Sunday, November 15, 2020

The Right Kind of Fear

When I was pastor at the University of Arkansas in Fayetteville, one of the topics I most often discussed with our students were their plans for the future. Their dreams and expectations always inspired me: for example, to become a great doctor, to heal people; or to start a business, in order to build something of their own; or to be an engineer, to discover new technologies to make the future better. Often, I found that along with their dreams and hopes, these students were also motivated by a certain kind of fear: a fear of *not* reaching the goal they had. They knew that their goals were lofty and difficult to achieve, and so that fear also motivated them to work hard, to keep striving through difficulties in order to achieve what they desired.

Most of the time, we think of fear as bad, but a certain kind of fear – the right kind – can be good. Good fear motivates us; it challenges us. It spurs us onward to achieve what is difficult – what we might not do otherwise. We see the difference between these two kinds of fear in the Gospel today. Each of the three servants know that they have a demanding Master, one whom they are afraid of disappointing. The ones who receive five talents and two talents, respectively, have the right kind of fear; they intuitively understand that their Master expects a return on what he has entrusted to them, and so they get down to business. On the other hand, the servant who receives one talent is afraid in a bad way; he doesn’t know what his Master wants, and so his fear becomes crippling, leading him to do nothing. When he returns, the Master is angry with the idleness of the servant; he knew his Master was demanding, but instead he did nothing. And his inactivity is made all the worse when it is compared with the industriousness of the other two.

What the unfortunate servant lacked was a desire for greatness, and the right kind of fear that comes with it. In most areas of our lives, we want to be great. We don’t aim for mediocrity in our jobs, in our friendships, in our family relationships – we want greatness, whether we end up achieving it or not. But when it comes to our relationship with God, too often we settle for being just okay. We don’t want to be *bad*, per se, but we’re alright with not being the best. The question is why? What are we afraid of? Are we afraid of appearing foolish to others? Or perhaps the problem is something else. Perhaps we are afraid of being great – great disciples, great friends of Jesus, great servants of the Lord? Perhaps, like the servant who only received one talent, we are afraid of taking action, of being decisive in striving for greatness?

Andrei Mironov, The Parable of the Talents (2013)

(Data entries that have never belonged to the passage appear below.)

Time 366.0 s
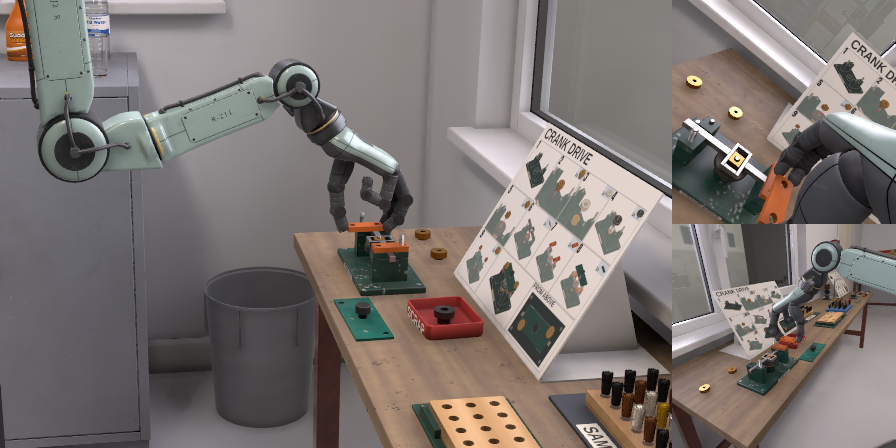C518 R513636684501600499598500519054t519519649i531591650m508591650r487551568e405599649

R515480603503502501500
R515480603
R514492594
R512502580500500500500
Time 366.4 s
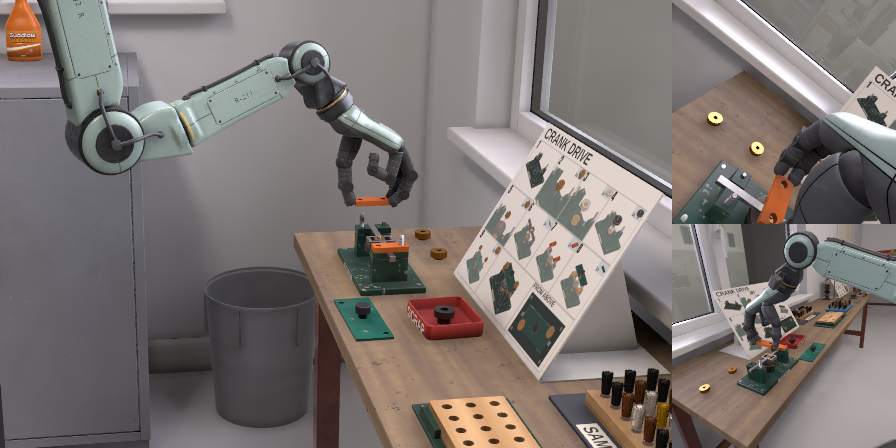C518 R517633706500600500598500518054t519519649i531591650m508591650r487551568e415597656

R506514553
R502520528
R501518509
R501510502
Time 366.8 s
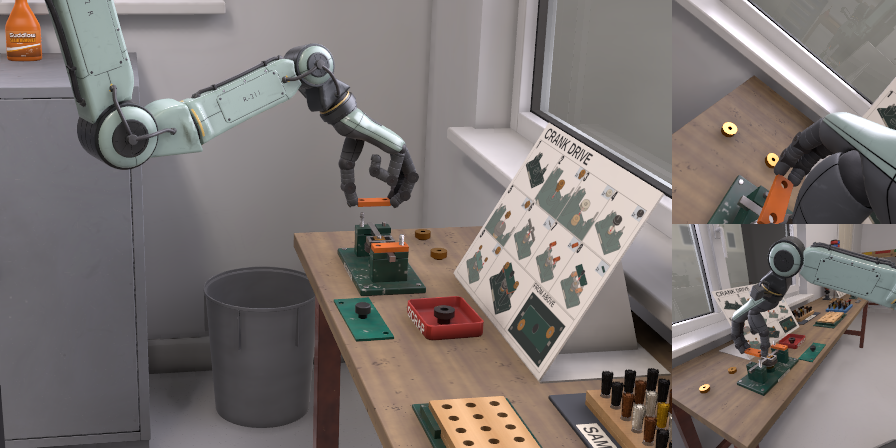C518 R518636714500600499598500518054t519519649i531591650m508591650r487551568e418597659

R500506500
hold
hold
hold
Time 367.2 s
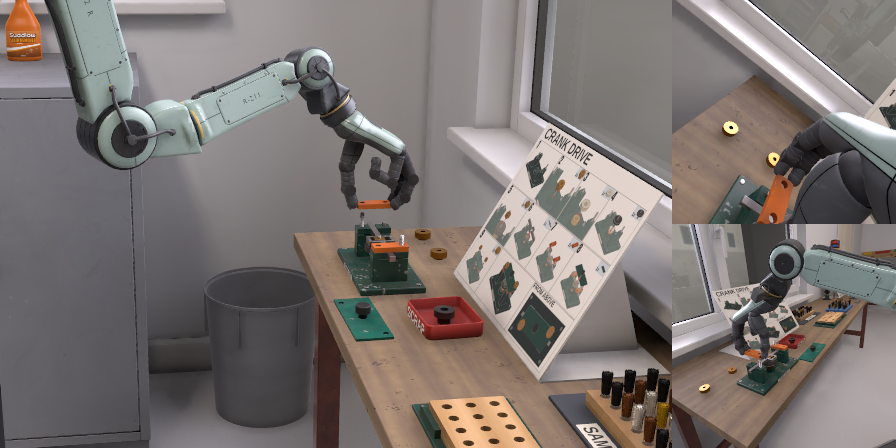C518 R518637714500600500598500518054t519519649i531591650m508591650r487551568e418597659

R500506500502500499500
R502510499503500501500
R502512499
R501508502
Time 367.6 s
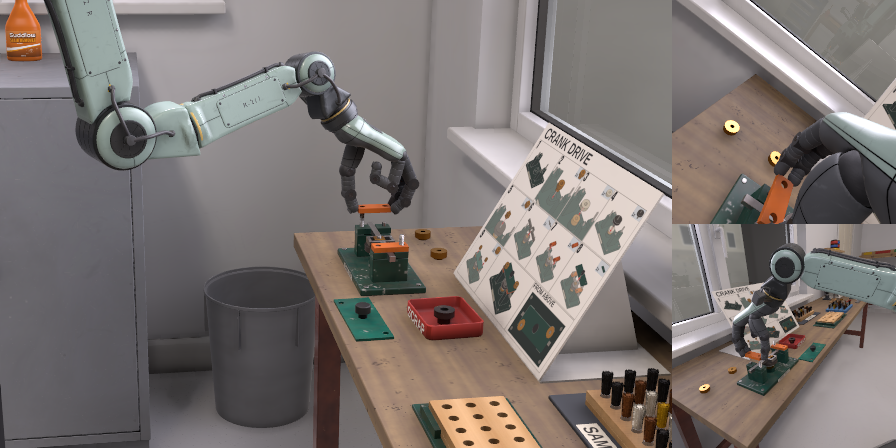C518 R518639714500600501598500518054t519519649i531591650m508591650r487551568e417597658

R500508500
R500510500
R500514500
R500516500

The truth is that the Lord desires our greatness. He wants us to be great, but great in what really matters – in knowing and loving him, and in giving witness to him in how we live. Greatness in the earthly things of our life – our careers, our friendships, our families – are not in the end what he is truly interested in, because they don’t last beyond this world. But we were made for something beyond this earth; we have been created with an immortal soul that has the ability to know and love and serve him so that we may be with him in the next. In the end, that is the only kind of greatness that matters – the greatness of sanctity, of striving to serve the Lord at every moment and with every aspect of who we are. To do that we need a certain kind of fear – the kind that inspires us to boldness, to action, to strive through difficulties to achieve what we desire. It may be that we will make mistakes along the way; that’s okay – God offers us the chance always to begin anew. But what can’t be tolerated is inactivity, slothfulness – when we are afraid to seek his will or assuming that we have done what is necessary to satisfy him. It is then that we have to remember the warning of this parable: that the Lord expects us to be working hard until he returns because he will demand an account of what we have been given.

Friends, the Christian writer Léon Bloy once wrote: “The only real sadness, the only real failure, the only great tragedy in life, is not to become a saint.” That may seem like a high standard to strive for, but it is the same one Jesus gives us in the Gospel today. Jesus himself is ready to help us, of course – to give us the grace we need. But maybe he also is calling us to dream big ourselves and, like the students at the university, to be motivated by the fear of not achieving what he calls us to. As we prepare to celebrate the Eucharist in a few moments, let’s just make sure that what we are striving for, in the end, is not the greatness of earthly success, but the greatness of love, of sanctity, of Christian witness that will carry us to the life to come.